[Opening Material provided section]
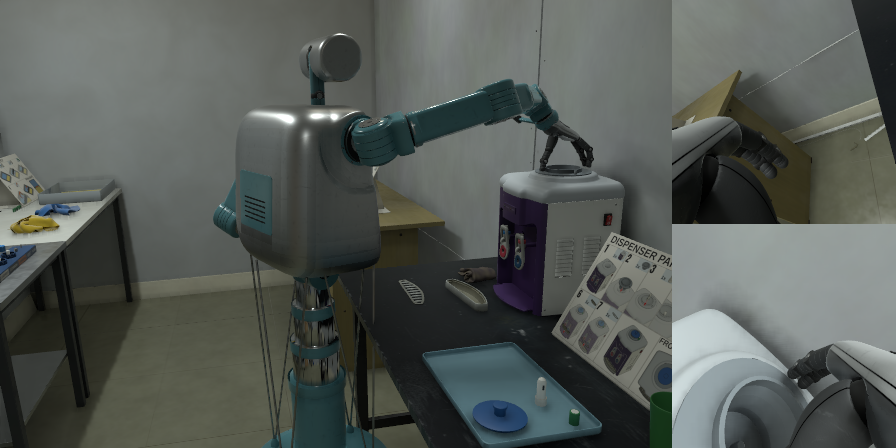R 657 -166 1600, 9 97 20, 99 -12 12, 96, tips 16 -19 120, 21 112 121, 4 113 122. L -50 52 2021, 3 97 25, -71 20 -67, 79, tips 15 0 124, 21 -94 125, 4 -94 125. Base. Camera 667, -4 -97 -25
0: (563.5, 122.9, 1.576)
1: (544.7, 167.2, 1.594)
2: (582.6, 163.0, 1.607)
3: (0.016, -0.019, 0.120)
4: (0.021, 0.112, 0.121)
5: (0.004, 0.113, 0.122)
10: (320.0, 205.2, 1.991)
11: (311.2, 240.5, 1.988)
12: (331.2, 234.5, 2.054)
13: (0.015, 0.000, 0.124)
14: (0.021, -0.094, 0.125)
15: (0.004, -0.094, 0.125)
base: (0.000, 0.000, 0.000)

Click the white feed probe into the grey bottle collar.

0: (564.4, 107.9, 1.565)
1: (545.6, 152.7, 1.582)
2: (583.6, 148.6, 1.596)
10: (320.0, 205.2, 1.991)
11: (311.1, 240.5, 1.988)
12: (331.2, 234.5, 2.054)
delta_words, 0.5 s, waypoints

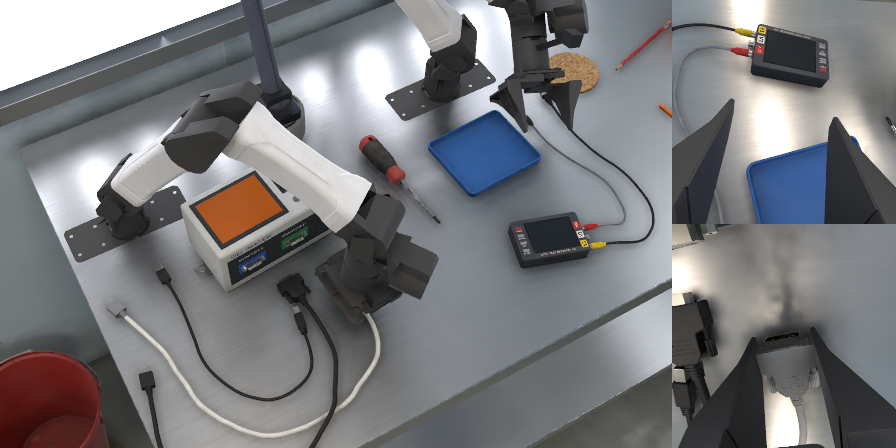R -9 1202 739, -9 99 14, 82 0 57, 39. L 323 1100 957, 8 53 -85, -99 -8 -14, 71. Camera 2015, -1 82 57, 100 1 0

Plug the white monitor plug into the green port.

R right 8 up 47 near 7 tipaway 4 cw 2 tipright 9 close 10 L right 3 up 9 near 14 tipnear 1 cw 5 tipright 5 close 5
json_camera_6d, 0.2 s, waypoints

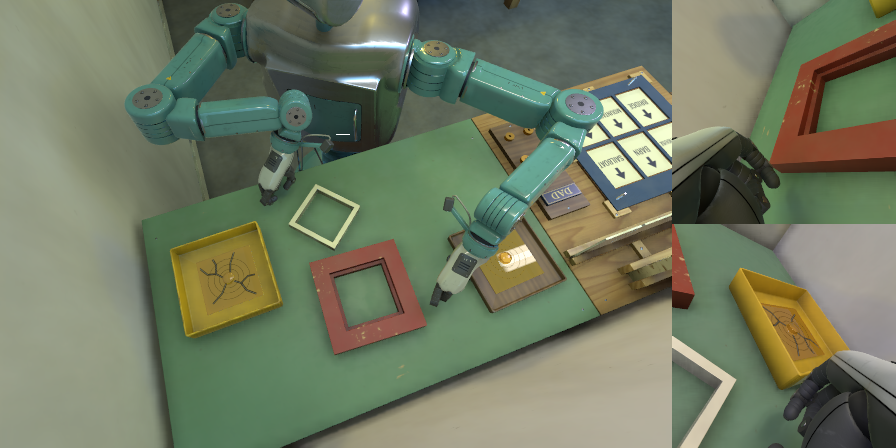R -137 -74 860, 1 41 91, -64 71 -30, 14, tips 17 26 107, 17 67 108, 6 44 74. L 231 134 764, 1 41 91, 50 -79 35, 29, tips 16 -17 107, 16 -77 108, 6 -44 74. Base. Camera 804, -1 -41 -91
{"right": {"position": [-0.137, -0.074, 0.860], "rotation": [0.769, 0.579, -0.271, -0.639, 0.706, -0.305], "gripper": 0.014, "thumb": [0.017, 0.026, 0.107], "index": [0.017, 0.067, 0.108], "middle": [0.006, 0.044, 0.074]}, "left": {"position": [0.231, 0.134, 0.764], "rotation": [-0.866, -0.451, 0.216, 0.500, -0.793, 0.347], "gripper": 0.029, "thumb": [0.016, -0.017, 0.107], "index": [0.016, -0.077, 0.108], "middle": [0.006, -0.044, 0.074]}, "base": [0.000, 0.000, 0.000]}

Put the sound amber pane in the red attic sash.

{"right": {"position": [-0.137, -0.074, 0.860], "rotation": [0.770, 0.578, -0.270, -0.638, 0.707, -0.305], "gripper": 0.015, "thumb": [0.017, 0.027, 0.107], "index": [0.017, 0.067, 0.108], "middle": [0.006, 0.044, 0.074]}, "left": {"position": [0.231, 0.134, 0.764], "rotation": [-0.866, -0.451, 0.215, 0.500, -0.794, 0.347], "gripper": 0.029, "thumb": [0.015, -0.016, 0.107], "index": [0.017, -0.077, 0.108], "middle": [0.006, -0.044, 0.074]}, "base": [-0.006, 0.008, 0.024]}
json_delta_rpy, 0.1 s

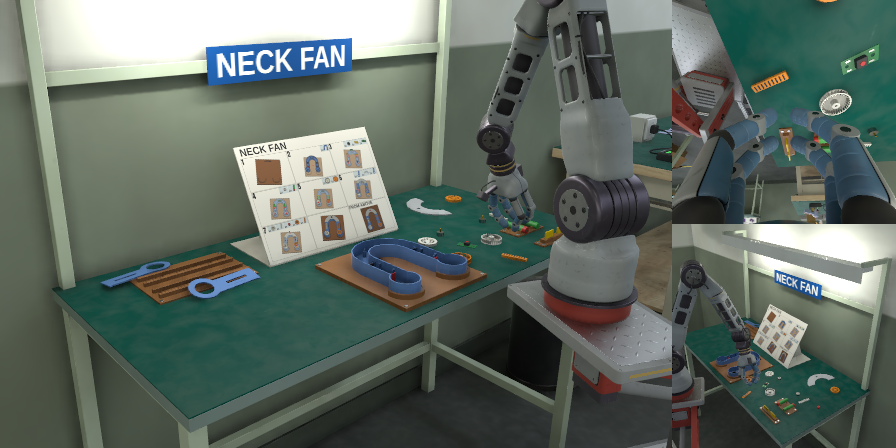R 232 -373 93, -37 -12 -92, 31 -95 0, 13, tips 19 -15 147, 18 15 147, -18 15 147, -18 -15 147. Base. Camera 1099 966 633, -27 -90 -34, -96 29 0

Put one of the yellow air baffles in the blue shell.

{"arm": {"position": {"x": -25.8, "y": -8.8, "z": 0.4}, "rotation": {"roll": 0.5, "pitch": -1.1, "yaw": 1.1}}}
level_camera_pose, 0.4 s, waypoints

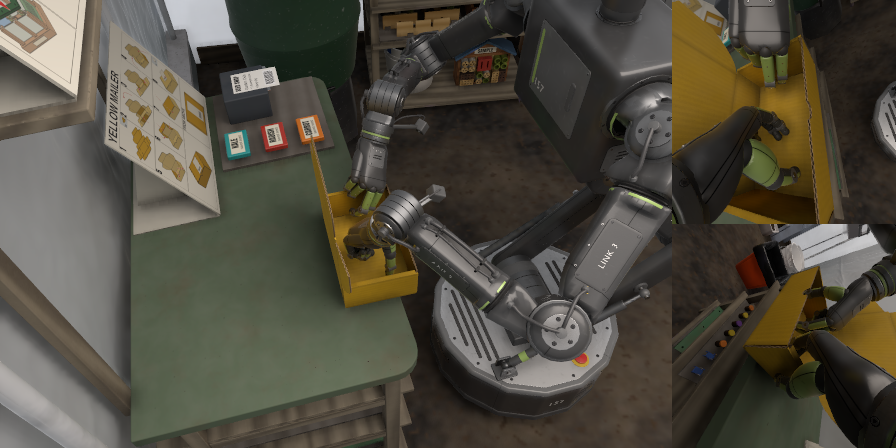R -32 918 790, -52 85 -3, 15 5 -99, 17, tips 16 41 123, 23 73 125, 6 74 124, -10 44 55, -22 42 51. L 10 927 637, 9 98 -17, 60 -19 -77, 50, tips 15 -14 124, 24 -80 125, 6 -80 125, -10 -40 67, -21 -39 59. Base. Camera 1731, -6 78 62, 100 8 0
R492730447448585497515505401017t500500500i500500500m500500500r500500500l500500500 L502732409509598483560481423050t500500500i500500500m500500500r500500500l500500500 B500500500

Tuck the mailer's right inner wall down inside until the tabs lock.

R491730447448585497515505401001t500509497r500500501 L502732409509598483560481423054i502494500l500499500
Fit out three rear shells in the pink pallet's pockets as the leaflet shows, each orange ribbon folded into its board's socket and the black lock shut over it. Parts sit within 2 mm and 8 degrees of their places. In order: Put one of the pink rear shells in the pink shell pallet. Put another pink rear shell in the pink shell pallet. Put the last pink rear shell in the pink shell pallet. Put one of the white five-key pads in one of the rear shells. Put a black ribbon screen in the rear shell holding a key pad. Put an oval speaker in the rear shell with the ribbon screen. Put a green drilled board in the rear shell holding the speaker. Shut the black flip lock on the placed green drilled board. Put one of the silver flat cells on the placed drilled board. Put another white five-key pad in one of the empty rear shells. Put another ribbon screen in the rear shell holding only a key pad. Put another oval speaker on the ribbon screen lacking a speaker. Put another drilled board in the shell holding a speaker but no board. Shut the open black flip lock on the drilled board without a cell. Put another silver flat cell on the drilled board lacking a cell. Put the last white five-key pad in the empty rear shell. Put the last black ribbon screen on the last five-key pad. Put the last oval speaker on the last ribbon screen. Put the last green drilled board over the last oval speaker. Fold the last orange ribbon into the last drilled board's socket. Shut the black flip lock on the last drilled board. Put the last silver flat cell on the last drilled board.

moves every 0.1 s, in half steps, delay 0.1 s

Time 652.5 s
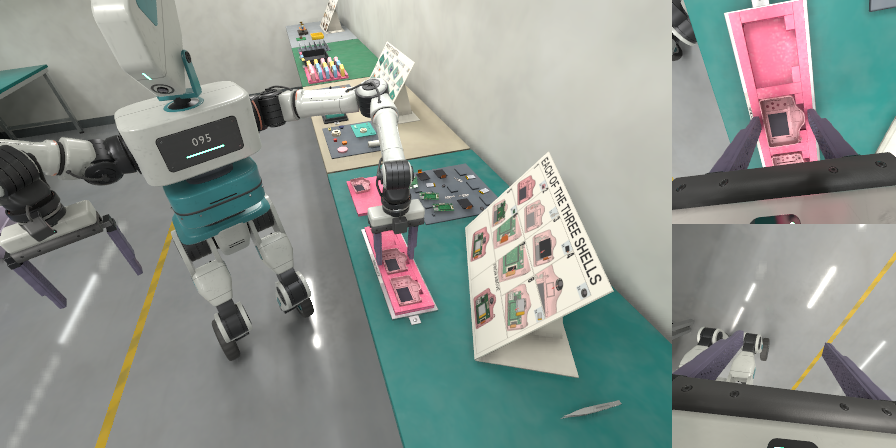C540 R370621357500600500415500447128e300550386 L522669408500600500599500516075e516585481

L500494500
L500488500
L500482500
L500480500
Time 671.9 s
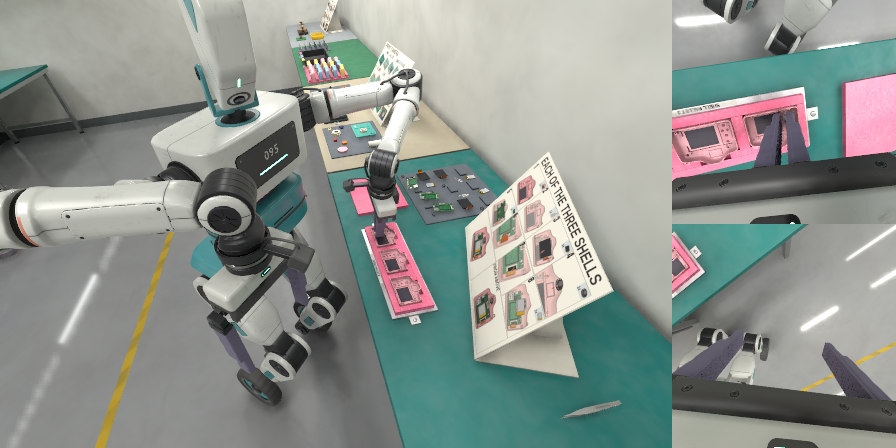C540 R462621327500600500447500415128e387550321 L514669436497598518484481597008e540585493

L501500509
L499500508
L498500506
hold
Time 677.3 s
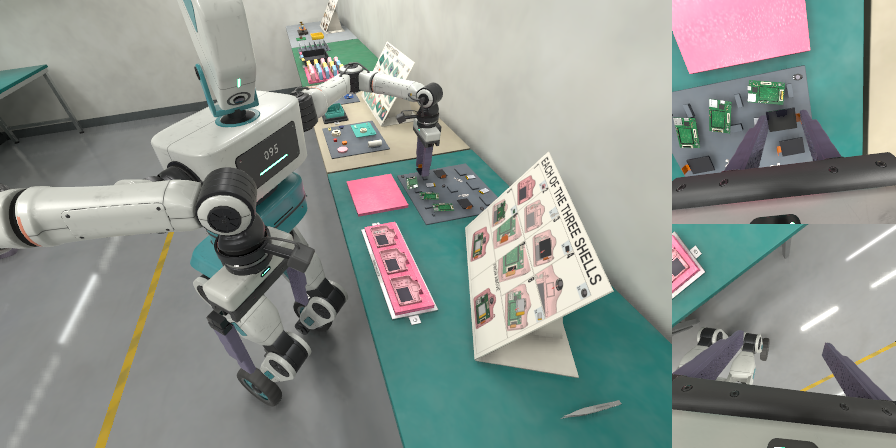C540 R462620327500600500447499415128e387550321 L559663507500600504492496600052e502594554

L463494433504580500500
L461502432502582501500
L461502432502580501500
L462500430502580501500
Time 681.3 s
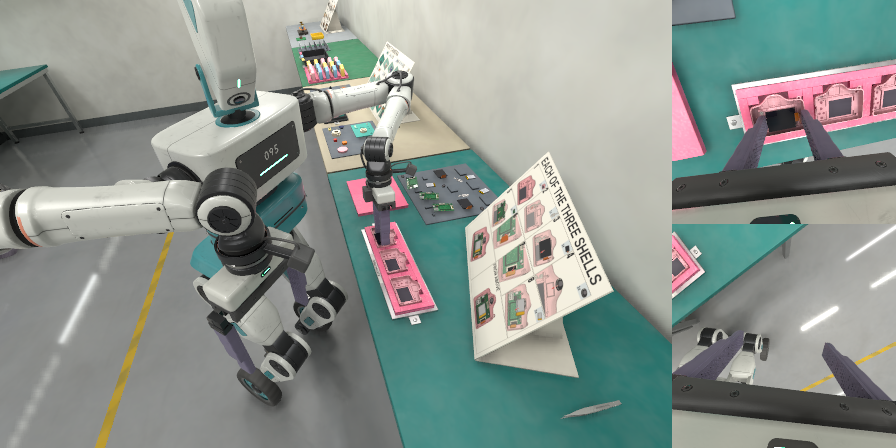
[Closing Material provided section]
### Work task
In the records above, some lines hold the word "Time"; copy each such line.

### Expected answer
Time 652.5 s
Time 671.9 s
Time 677.3 s
Time 681.3 s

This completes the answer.